Whoever gets to change this default should check the kernel version delivered by our product to see if this is supported, the kernel change was merged upstream in 2019 so I think we are safe but, needs to be double-checked anyway. AFAIK there's no problem to have this option enabled as long as the kernel supports it.

For point 2. I think we should document this in the migration guide since ML2/OVS and ML2/OVN have different behaviors for this specific feature.

I agree with 3. and 4. I don't think we can backport changing a default upstream, so we need to change it in OSP directly.

Comment 7 Ihar Hrachyshka 2024-10-14 13:29:46 UTC
For documentation purposes, the kernel patch that is required for this feature to work is:

```
commit 4d5ec89fc8d14dcdab7214a0c13a1c7321dc6ea9
Author: Numan Siddique <nusiddiq>
Date:   Tue Mar 26 06:13:46 2019 +0530

    net: openvswitch: Add a new action check_pkt_len

    This patch adds a new action - 'check_pkt_len' which checks the
    packet length and executes a set of actions if the packet
    length is greater than the specified length or executes
    another set of actions if the packet length is lesser or equal to.
```

Comment 8 Ihar Hrachyshka 2024-10-14 13:38:07 UTC
The kernel patch was backported back in 2019 for rhel8 branch, as:

```
* Tue Oct 08 2019 Phillip Lougher <plougher> [4.18.0-147.5.el8]
```

So it should be safe to enable the feature for both branches.
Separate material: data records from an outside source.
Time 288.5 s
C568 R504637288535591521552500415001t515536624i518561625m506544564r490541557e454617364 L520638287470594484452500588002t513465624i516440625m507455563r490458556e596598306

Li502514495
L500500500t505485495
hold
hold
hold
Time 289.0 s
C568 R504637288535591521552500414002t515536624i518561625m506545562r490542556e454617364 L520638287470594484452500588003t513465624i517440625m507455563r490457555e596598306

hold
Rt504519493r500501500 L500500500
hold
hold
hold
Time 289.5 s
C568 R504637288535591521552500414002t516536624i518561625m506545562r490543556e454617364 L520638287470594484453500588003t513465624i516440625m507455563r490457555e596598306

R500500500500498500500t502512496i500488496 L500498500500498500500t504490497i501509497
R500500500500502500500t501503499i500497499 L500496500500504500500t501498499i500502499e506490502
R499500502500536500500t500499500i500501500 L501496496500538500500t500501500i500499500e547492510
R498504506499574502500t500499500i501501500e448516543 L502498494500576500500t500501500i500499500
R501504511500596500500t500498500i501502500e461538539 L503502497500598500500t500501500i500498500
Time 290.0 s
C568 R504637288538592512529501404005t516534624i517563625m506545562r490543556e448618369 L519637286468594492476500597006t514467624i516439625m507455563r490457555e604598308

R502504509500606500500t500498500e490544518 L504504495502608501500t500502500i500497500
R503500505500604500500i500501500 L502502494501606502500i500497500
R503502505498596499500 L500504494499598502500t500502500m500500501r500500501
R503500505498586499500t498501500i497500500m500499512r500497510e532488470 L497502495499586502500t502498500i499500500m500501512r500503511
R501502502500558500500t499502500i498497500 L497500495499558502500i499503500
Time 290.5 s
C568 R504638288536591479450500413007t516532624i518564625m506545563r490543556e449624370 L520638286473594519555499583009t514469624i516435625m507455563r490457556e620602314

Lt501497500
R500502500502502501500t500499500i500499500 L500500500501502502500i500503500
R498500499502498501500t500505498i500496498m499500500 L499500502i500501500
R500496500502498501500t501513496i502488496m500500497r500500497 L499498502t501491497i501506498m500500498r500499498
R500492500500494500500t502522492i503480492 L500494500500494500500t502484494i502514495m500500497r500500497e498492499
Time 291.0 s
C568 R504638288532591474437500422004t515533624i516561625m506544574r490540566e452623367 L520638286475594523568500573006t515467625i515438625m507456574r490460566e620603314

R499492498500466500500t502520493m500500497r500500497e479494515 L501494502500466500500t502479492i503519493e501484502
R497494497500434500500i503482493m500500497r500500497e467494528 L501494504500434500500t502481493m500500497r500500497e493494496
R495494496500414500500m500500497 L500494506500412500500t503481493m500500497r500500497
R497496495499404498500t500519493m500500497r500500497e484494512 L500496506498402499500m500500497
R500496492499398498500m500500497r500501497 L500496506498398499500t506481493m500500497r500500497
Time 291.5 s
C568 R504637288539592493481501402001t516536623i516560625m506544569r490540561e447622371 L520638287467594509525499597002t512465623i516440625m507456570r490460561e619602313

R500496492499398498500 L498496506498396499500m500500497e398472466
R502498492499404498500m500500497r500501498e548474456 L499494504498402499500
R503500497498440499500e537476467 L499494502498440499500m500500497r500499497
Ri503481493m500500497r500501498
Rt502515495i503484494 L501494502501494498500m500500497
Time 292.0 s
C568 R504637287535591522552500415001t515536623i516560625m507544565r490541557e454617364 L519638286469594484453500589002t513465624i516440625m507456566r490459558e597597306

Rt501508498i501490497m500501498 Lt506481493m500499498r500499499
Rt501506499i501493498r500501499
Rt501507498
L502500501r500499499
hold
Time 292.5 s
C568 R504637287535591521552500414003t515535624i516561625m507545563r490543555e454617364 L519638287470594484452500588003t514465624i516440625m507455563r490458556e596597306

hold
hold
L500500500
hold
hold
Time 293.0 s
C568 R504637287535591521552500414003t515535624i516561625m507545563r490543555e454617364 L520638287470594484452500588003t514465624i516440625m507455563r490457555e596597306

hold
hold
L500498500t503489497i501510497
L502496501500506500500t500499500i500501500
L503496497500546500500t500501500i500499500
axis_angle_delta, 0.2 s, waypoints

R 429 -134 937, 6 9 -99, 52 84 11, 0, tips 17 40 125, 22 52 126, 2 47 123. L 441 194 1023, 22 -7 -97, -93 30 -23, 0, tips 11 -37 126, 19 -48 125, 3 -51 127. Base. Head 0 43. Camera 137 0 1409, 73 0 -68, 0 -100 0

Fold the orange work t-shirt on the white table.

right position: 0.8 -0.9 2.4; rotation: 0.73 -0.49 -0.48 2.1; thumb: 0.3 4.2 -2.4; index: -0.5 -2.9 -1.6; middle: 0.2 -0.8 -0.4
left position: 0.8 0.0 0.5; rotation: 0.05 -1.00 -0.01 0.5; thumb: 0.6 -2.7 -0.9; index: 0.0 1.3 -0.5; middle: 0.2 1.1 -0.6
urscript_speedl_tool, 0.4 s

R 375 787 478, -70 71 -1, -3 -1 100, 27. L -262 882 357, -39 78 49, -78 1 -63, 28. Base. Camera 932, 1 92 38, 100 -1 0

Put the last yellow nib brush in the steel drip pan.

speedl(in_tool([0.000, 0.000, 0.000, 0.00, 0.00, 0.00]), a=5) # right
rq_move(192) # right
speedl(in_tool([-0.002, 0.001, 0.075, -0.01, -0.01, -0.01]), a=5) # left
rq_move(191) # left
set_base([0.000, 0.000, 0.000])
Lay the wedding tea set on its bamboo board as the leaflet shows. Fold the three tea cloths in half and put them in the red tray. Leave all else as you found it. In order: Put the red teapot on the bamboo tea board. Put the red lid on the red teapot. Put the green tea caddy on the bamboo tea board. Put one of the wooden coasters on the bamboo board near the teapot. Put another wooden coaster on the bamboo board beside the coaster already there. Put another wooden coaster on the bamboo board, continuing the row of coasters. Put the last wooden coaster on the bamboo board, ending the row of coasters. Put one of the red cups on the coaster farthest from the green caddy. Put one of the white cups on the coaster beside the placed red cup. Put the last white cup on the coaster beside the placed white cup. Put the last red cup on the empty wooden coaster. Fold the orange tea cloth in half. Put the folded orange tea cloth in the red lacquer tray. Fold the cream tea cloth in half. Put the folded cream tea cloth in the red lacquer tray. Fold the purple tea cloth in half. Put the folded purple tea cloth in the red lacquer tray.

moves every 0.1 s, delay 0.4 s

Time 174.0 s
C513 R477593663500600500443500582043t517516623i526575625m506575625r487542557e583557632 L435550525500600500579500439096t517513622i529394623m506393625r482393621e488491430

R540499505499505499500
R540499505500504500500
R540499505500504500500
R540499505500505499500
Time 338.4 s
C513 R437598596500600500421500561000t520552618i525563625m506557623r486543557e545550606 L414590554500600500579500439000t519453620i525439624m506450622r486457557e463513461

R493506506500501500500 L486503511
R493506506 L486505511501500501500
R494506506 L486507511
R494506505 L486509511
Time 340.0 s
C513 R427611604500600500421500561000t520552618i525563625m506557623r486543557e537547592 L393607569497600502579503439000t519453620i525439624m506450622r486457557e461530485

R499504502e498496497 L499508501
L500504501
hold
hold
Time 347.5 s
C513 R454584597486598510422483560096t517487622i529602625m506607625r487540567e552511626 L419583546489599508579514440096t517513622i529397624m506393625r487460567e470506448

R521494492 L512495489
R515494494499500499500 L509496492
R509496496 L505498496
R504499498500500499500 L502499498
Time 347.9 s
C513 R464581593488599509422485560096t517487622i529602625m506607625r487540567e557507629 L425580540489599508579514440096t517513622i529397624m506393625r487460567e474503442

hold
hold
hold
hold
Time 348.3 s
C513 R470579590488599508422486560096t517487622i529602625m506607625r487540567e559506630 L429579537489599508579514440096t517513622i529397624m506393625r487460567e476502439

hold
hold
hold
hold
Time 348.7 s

Comment 9 Ihar Hrachyshka 2024-10-14 14:11:26 UTC
Greg, I provided a known issue text. Please adjust if needed.

---

The current plan for the issue is:

1. Docs.

a) deliver the Known Issue (with proposed workarounds) to 17.1.x customers.
b) add a KCS on how and when to enable OVNEmitNeedToFrag.
c) update https://docs.redhat.com/en/documentation/red_hat_openstack_platform/17.1/html-single/overcloud_parameters/index#ref_networking-neutron-parameters_overcloud_parameters so that it does NOT claim that OVNEmitNeedToFrag is for "host kernel (version >= 5.2)" because it's not valid for RHEL kernel that has extensive backports to older versions. In reality, all RHEL8/9 kernels support this feature.

2. 17.x.
a) backport the fix to flip the default for ovn_emit_need_to_frag to True in neutron.
b) set default for tripleo OVNEmitNeedToFrag to True in wallaby.

3. 18.x.
a) backport the fix to flip the default for ovn_emit_need_to_frag to True in neutron.
b) set ovn_emit_need_to_frag=True in neutron-operator default config template.

Comment 10 Ihar Hrachyshka 2024-10-14 14:21:55 UTC
This bz will be used for the following from the plan above:

```
2. 17.x.
a) backport the fix to flip the default for ovn_emit_need_to_frag to True in neutron.
```

The rest will get their own bzs / jiras.

Comment 11 Ihar Hrachyshka 2024-10-14 14:30:57 UTC
Final tally:

1. docs: known issue doc text updated in this bz; kcs request: https://bugzilla.redhat.com/show_bug.cgi?id=2318544 ; fix OVNEmitNeedToFrag description in docs: https://bugzilla.redhat.com/show_bug.cgi?id=2318545
2. neutron backport: this BZ; tripleo enable by default: https://bugzilla.redhat.com/show_bug.cgi?id=2318546
3. 18.x Jira to enable it in operator and in neutron: https://issues.redhat.com/browse/OSPRH-10684

Comment 12 Ihar Hrachyshka 2024-10-14 14:34:52 UTC
I'm moving this to NEW since the backport was not posted. I also unassign myself to give a chance to the team to consider it for planning / someone else to pick it up.